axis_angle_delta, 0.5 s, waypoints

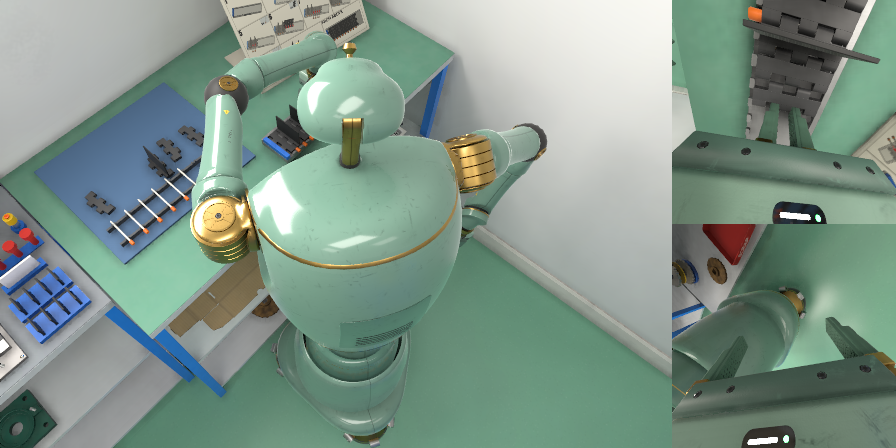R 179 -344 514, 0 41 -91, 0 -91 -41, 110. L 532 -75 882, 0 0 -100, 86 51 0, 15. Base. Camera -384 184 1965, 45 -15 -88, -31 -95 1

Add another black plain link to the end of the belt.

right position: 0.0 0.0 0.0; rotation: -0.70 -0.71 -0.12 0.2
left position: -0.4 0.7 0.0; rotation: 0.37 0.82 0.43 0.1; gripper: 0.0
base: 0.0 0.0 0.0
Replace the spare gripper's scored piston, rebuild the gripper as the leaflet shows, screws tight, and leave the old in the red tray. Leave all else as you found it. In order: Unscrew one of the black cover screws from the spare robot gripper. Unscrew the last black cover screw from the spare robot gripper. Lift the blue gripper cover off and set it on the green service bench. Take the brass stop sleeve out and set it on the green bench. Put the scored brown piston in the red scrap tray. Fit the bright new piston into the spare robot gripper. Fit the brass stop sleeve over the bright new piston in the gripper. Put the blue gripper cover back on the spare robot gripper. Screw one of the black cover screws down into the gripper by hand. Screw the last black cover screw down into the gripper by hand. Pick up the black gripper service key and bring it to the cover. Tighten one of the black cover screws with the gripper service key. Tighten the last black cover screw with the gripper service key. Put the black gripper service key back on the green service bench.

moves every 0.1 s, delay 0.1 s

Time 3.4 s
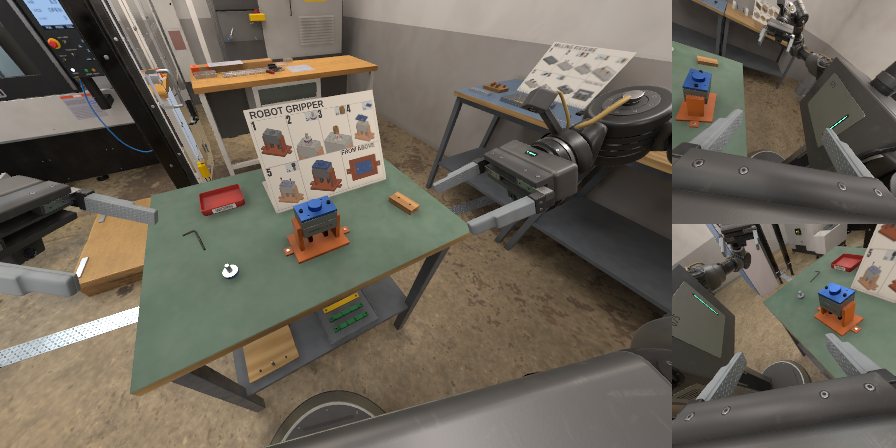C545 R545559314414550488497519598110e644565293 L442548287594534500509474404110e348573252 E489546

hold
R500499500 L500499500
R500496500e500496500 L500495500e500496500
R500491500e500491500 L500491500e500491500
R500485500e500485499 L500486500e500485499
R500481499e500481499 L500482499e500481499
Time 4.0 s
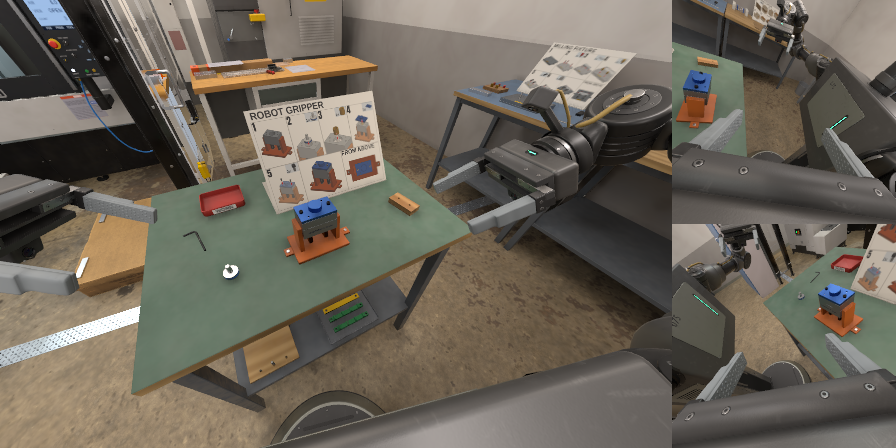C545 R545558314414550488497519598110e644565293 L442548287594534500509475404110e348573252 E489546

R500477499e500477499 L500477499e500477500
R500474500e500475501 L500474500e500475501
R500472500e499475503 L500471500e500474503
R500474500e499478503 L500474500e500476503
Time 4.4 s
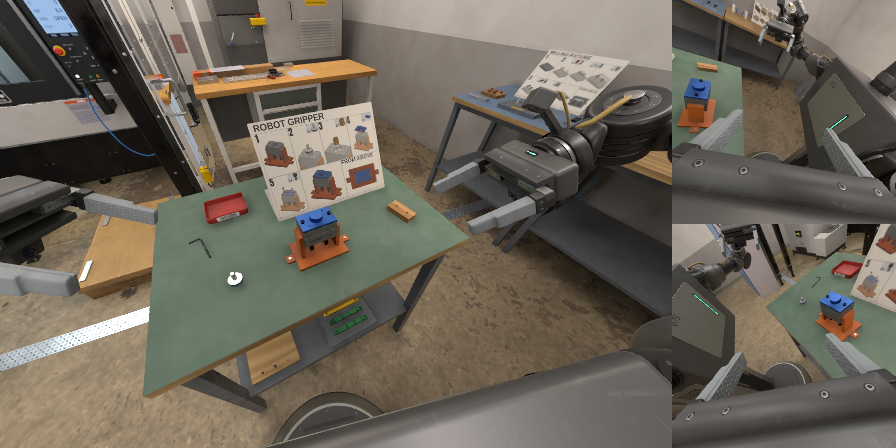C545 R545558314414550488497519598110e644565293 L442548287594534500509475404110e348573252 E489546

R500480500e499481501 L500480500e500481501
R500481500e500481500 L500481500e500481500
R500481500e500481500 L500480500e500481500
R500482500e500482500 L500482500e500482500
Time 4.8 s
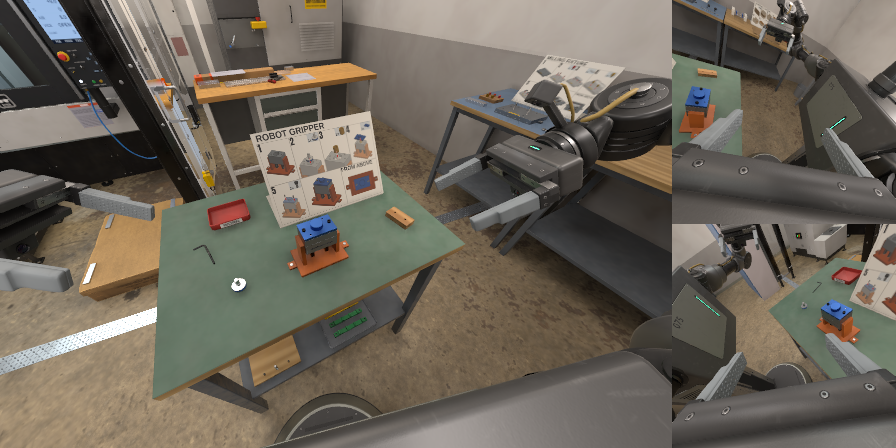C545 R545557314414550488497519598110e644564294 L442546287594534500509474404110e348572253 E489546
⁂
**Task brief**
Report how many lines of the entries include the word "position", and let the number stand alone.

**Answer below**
2